The agency’s recent “paperless processing” program will help reduce the burden of processing the 200 million paper documents received every year at a value of around $40 million annually in storage costs by allowing customers to digitally submit documents to the IRS.
The initiative is a “key” to unlocking other system improvements, said Yellen, including error reductions in tax processing and secure data access for taxpayers.
“I urge Congress to supply stable and sufficient annual appropriations for the IRS as a way to sustain and construct on this progress,” Yellen said.
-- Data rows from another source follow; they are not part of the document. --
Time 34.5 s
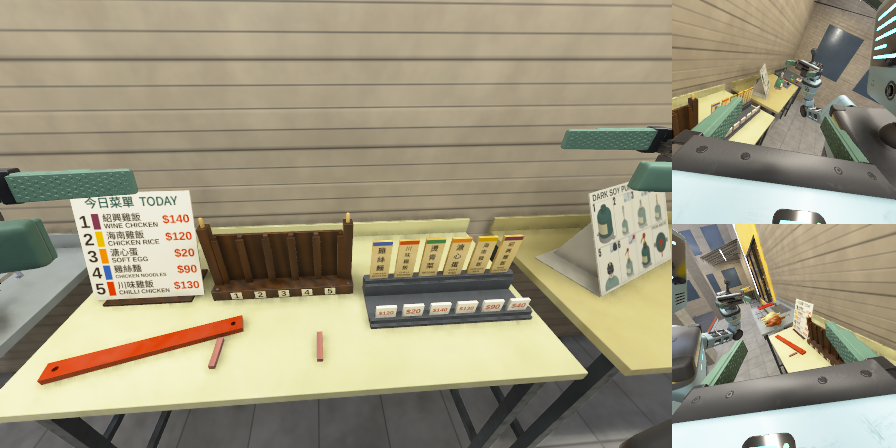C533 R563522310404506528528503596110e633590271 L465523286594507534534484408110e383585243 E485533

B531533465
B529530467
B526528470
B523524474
She also applauded the Biden administration’s efforts to shut the tax gap that, without intervention, would have reached $7 trillion over the subsequent decade. The IRS has prioritized hiring personnel to help in auditing large corporations, complex business partnerships and other wealthy taxpayers, a process that takes as much as 50 times longer compared with easy audits.
The agency has already recovered roughly $38 million from about 175 delinquent tax cases for millionaires, said Yellen.
“Today’s announcement — and the opposite milestones that we have already reached — are a testament to what dedicated federal employees can do after they are provided the tools and resources to succeed,” she said.
CORRECTION: This story has been updated to say that the IRS paperless system will help with the Biden administration’s effort to chop into the federal deficit by $2.6 trillion over the subsequent 10 years.